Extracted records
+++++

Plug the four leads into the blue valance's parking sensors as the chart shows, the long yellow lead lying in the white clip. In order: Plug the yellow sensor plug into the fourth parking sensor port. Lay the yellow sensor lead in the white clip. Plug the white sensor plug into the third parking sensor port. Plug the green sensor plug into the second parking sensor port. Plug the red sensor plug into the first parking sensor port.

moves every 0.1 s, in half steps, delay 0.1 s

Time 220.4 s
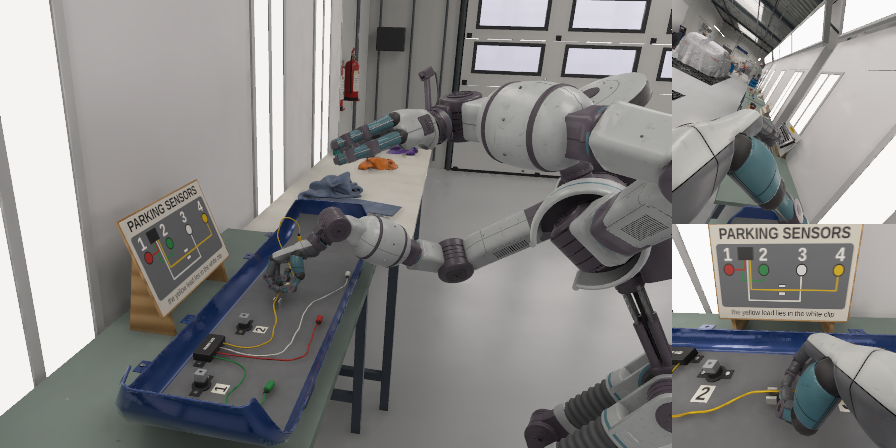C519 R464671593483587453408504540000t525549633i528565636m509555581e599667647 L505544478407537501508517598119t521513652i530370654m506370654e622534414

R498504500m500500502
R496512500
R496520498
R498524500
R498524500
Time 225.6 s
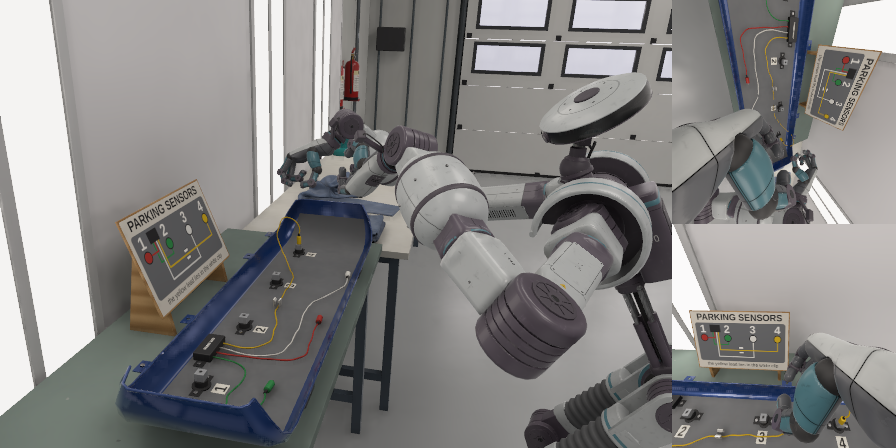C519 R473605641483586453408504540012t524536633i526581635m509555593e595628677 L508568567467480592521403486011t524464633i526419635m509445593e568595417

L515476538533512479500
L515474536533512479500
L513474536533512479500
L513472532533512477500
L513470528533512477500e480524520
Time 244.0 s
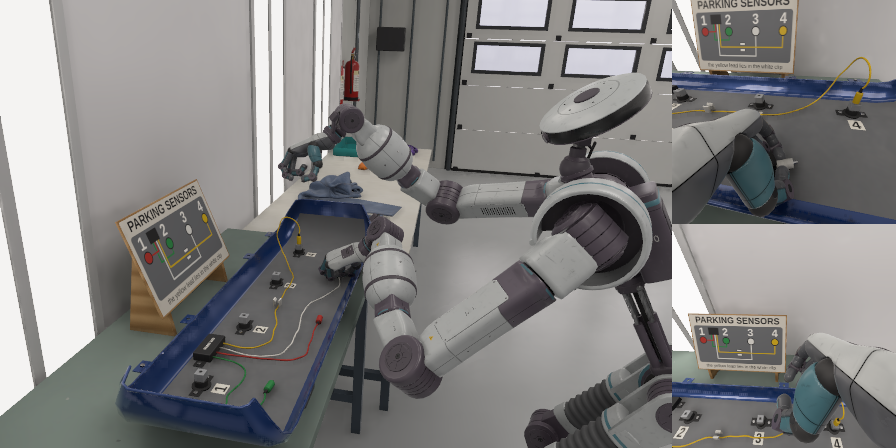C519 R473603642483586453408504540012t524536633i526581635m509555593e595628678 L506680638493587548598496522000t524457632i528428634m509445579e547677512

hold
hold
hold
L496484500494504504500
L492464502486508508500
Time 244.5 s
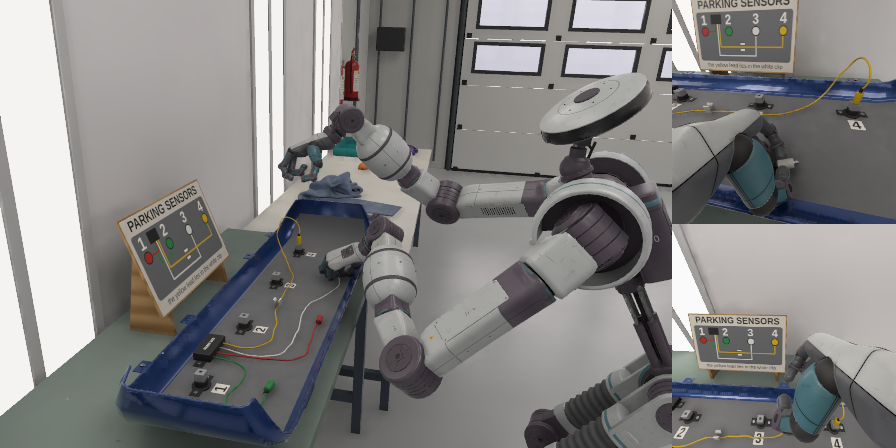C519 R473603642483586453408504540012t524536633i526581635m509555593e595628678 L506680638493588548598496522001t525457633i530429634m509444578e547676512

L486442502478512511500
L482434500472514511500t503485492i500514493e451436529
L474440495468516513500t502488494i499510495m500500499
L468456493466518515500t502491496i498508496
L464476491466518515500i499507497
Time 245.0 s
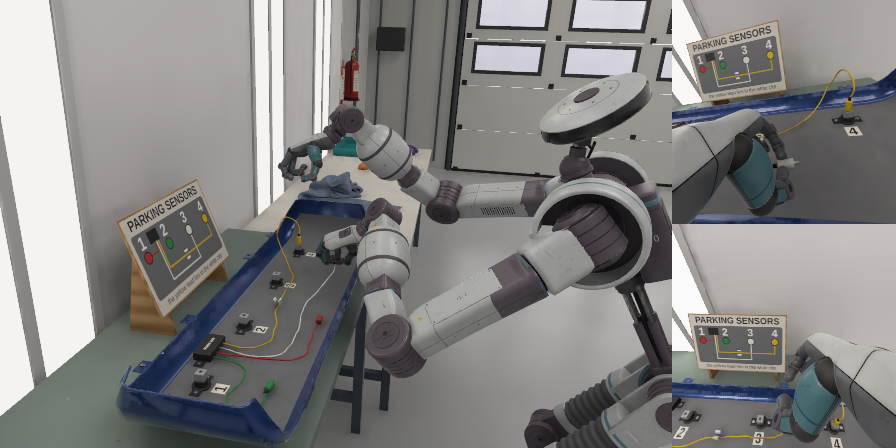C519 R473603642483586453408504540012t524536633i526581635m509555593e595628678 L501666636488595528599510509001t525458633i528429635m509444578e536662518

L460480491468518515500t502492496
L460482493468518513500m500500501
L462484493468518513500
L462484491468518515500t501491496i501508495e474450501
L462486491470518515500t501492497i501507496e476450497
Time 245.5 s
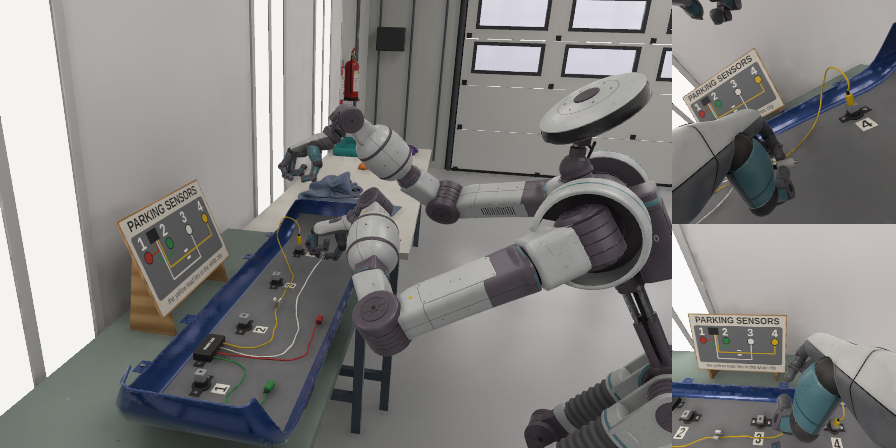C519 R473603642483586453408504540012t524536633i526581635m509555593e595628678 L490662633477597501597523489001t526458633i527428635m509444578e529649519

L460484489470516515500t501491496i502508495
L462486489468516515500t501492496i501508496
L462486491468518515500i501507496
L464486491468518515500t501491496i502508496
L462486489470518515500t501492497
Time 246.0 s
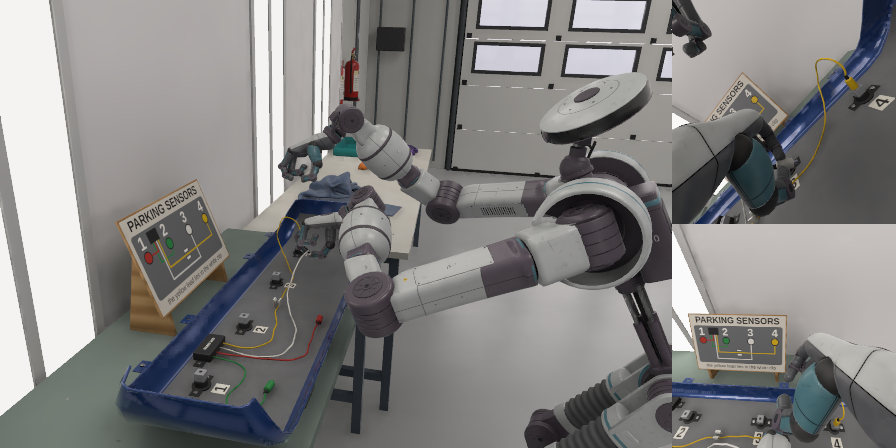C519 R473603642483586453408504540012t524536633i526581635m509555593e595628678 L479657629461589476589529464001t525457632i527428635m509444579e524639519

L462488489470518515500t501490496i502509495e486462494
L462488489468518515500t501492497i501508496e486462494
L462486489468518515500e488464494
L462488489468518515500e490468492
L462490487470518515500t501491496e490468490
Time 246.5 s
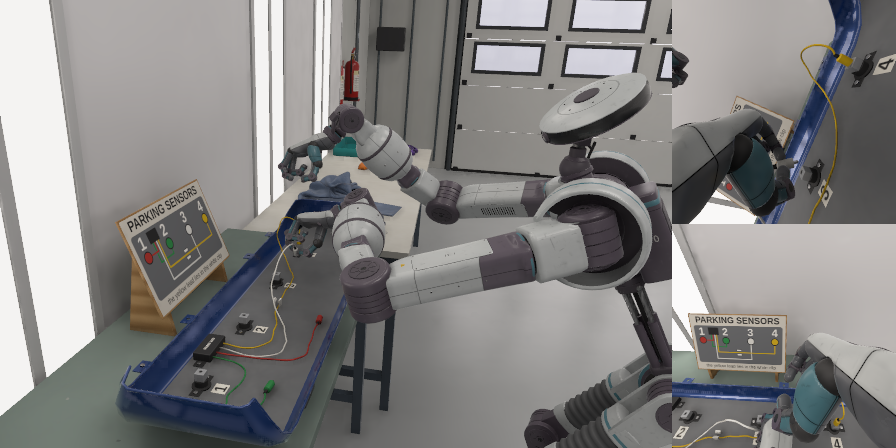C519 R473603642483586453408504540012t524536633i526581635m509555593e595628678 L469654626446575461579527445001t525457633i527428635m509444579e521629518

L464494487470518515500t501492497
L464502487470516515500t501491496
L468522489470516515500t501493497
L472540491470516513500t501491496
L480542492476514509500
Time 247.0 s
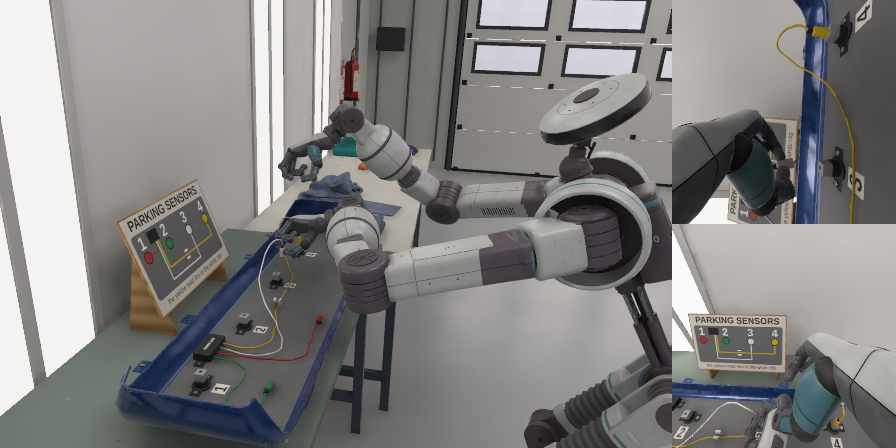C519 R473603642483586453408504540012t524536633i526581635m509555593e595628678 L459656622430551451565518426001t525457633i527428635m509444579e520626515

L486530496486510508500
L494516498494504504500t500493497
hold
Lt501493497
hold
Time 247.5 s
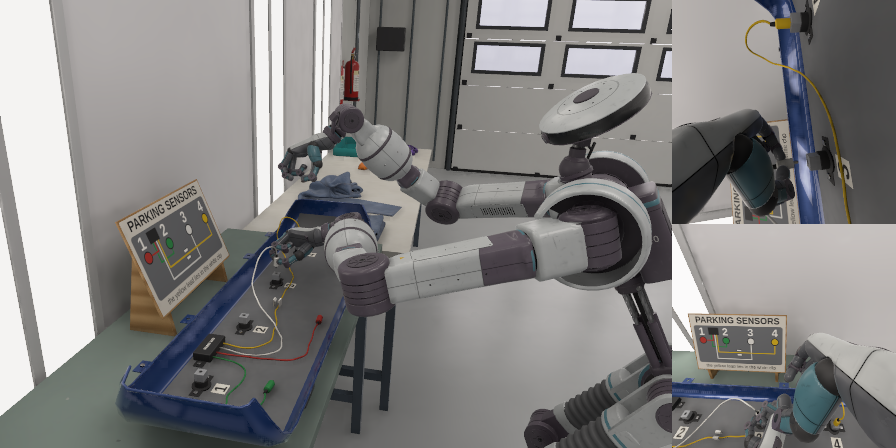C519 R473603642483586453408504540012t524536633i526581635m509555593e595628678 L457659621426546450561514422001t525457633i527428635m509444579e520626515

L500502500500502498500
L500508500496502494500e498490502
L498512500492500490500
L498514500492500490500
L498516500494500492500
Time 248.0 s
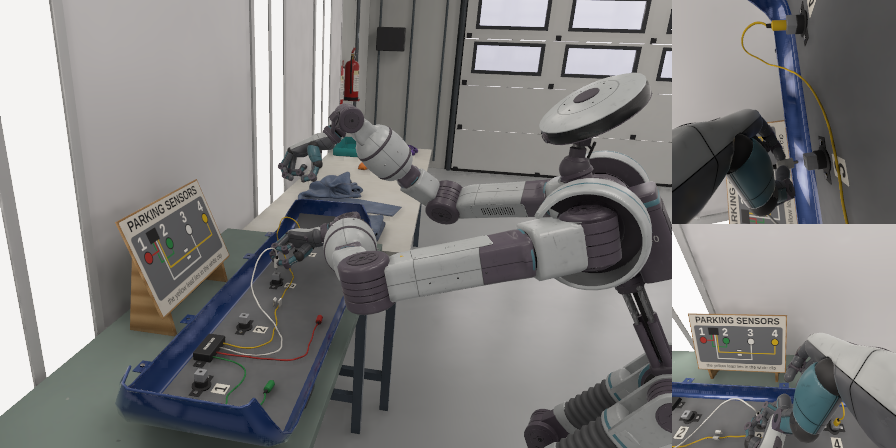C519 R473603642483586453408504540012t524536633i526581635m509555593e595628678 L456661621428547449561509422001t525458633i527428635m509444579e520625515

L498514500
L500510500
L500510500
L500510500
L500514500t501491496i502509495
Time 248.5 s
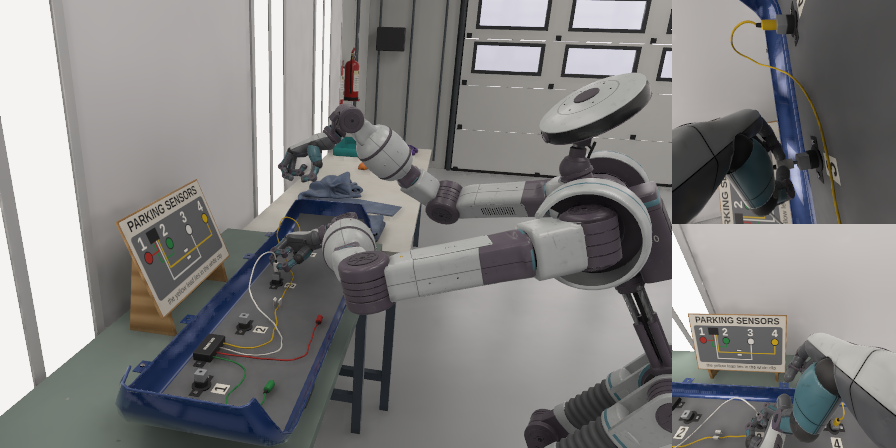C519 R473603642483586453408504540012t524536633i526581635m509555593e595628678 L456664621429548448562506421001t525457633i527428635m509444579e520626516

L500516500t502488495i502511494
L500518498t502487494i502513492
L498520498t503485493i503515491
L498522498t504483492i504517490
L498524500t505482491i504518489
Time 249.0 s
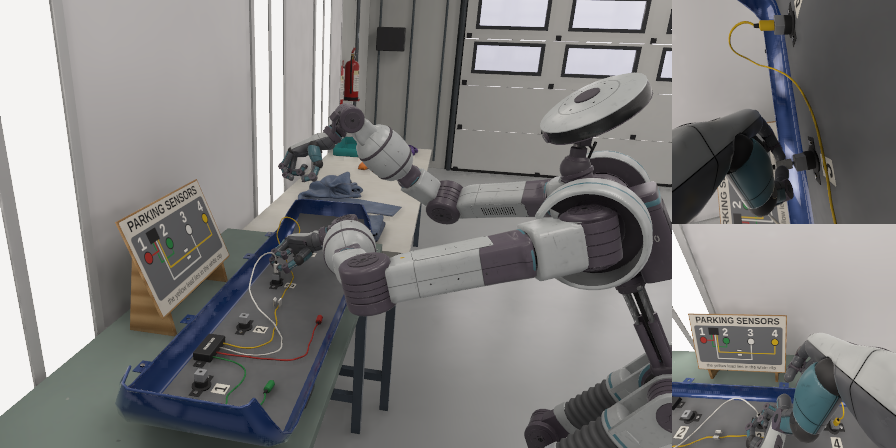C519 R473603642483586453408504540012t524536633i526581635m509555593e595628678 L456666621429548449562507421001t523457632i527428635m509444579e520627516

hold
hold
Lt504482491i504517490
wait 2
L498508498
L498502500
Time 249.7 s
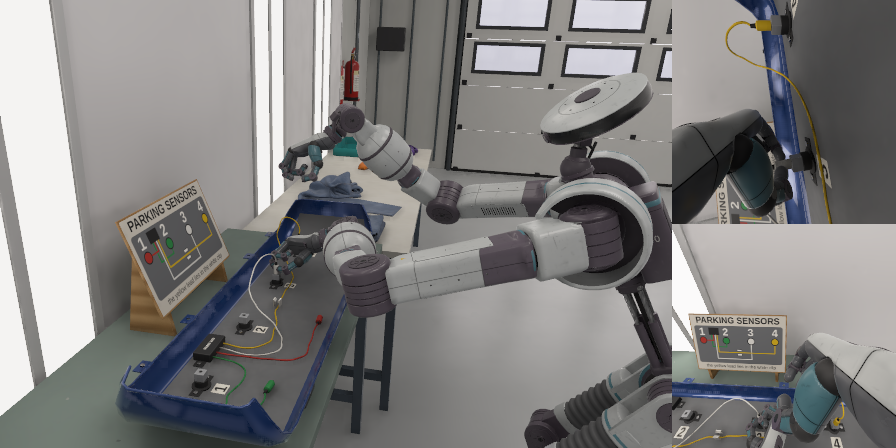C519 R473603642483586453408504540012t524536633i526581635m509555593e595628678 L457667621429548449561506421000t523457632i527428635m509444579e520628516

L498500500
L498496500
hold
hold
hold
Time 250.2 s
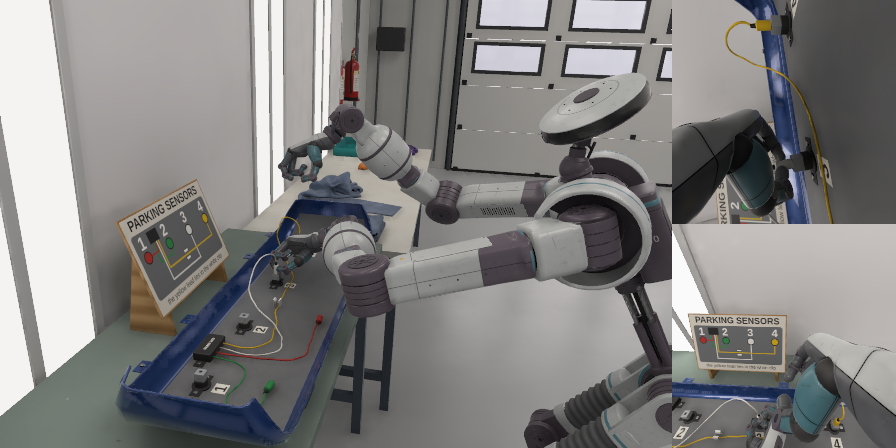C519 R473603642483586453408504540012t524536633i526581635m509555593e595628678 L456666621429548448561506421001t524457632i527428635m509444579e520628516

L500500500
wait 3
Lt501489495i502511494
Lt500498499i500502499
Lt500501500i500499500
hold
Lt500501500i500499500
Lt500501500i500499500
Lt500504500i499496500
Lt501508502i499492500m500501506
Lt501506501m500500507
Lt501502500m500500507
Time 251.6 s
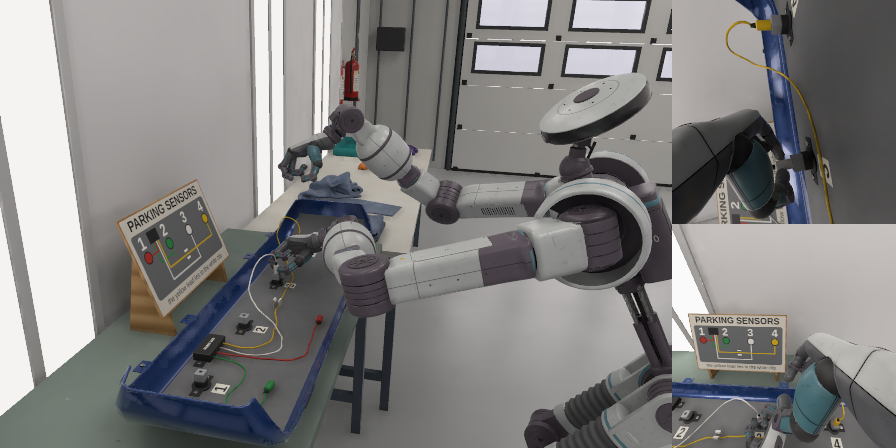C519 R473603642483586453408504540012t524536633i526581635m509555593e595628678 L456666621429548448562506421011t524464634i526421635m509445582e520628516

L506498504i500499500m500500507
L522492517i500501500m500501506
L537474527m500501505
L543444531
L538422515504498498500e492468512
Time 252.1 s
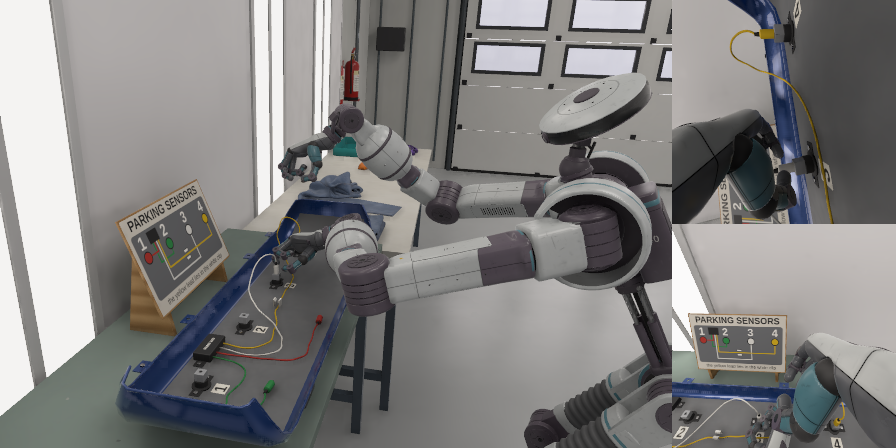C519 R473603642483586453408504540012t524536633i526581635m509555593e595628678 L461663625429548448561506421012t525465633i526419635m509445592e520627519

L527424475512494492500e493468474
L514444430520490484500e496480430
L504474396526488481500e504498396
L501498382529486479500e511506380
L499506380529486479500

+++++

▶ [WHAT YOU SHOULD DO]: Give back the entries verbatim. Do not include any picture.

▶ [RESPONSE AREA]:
Plug the four leads into the blue valance's parking sensors as the chart shows, the long yellow lead lying in the white clip. In order: Plug the yellow sensor plug into the fourth parking sensor port. Lay the yellow sensor lead in the white clip. Plug the white sensor plug into the third parking sensor port. Plug the green sensor plug into the second parking sensor port. Plug the red sensor plug into the first parking sensor port.

moves every 0.1 s, in half steps, delay 0.1 s

Time 220.4 s
C519 R464671593483587453408504540000t525549633i528565636m509555581e599667647 L505544478407537501508517598119t521513652i530370654m506370654e622534414

R498504500m500500502
R496512500
R496520498
R498524500
R498524500
Time 225.6 s
C519 R473605641483586453408504540012t524536633i526581635m509555593e595628677 L508568567467480592521403486011t524464633i526419635m509445593e568595417

L515476538533512479500
L515474536533512479500
L513474536533512479500
L513472532533512477500
L513470528533512477500e480524520
Time 244.0 s
C519 R473603642483586453408504540012t524536633i526581635m509555593e595628678 L506680638493587548598496522000t524457632i528428634m509445579e547677512

hold
hold
hold
L496484500494504504500
L492464502486508508500
Time 244.5 s
C519 R473603642483586453408504540012t524536633i526581635m509555593e595628678 L506680638493588548598496522001t525457633i530429634m509444578e547676512

L486442502478512511500
L482434500472514511500t503485492i500514493e451436529
L474440495468516513500t502488494i499510495m500500499
L468456493466518515500t502491496i498508496
L464476491466518515500i499507497
Time 245.0 s
C519 R473603642483586453408504540012t524536633i526581635m509555593e595628678 L501666636488595528599510509001t525458633i528429635m509444578e536662518

L460480491468518515500t502492496
L460482493468518513500m500500501
L462484493468518513500
L462484491468518515500t501491496i501508495e474450501
L462486491470518515500t501492497i501507496e476450497
Time 245.5 s
C519 R473603642483586453408504540012t524536633i526581635m509555593e595628678 L490662633477597501597523489001t526458633i527428635m509444578e529649519

L460484489470516515500t501491496i502508495
L462486489468516515500t501492496i501508496
L462486491468518515500i501507496
L464486491468518515500t501491496i502508496
L462486489470518515500t501492497
Time 246.0 s
C519 R473603642483586453408504540012t524536633i526581635m509555593e595628678 L479657629461589476589529464001t525457632i527428635m509444579e524639519

L462488489470518515500t501490496i502509495e486462494
L462488489468518515500t501492497i501508496e486462494
L462486489468518515500e488464494
L462488489468518515500e490468492
L462490487470518515500t501491496e490468490
Time 246.5 s
C519 R473603642483586453408504540012t524536633i526581635m509555593e595628678 L469654626446575461579527445001t525457633i527428635m509444579e521629518

L464494487470518515500t501492497
L464502487470516515500t501491496
L468522489470516515500t501493497
L472540491470516513500t501491496
L480542492476514509500
Time 247.0 s
C519 R473603642483586453408504540012t524536633i526581635m509555593e595628678 L459656622430551451565518426001t525457633i527428635m509444579e520626515

L486530496486510508500
L494516498494504504500t500493497
hold
Lt501493497
hold
Time 247.5 s
C519 R473603642483586453408504540012t524536633i526581635m509555593e595628678 L457659621426546450561514422001t525457633i527428635m509444579e520626515

L500502500500502498500
L500508500496502494500e498490502
L498512500492500490500
L498514500492500490500
L498516500494500492500
Time 248.0 s
C519 R473603642483586453408504540012t524536633i526581635m509555593e595628678 L456661621428547449561509422001t525458633i527428635m509444579e520625515

L498514500
L500510500
L500510500
L500510500
L500514500t501491496i502509495
Time 248.5 s
C519 R473603642483586453408504540012t524536633i526581635m509555593e595628678 L456664621429548448562506421001t525457633i527428635m509444579e520626516

L500516500t502488495i502511494
L500518498t502487494i502513492
L498520498t503485493i503515491
L498522498t504483492i504517490
L498524500t505482491i504518489
Time 249.0 s
C519 R473603642483586453408504540012t524536633i526581635m509555593e595628678 L456666621429548449562507421001t523457632i527428635m509444579e520627516

hold
hold
Lt504482491i504517490
wait 2
L498508498
L498502500
Time 249.7 s
C519 R473603642483586453408504540012t524536633i526581635m509555593e595628678 L457667621429548449561506421000t523457632i527428635m509444579e520628516

L498500500
L498496500
hold
hold
hold
Time 250.2 s
C519 R473603642483586453408504540012t524536633i526581635m509555593e595628678 L456666621429548448561506421001t524457632i527428635m509444579e520628516

L500500500
wait 3
Lt501489495i502511494
Lt500498499i500502499
Lt500501500i500499500
hold
Lt500501500i500499500
Lt500501500i500499500
Lt500504500i499496500
Lt501508502i499492500m500501506
Lt501506501m500500507
Lt501502500m500500507
Time 251.6 s
C519 R473603642483586453408504540012t524536633i526581635m509555593e595628678 L456666621429548448562506421011t524464634i526421635m509445582e520628516

L506498504i500499500m500500507
L522492517i500501500m500501506
L537474527m500501505
L543444531
L538422515504498498500e492468512
Time 252.1 s
C519 R473603642483586453408504540012t524536633i526581635m509555593e595628678 L461663625429548448561506421012t525465633i526419635m509445592e520627519

L527424475512494492500e493468474
L514444430520490484500e496480430
L504474396526488481500e504498396
L501498382529486479500e511506380
L499506380529486479500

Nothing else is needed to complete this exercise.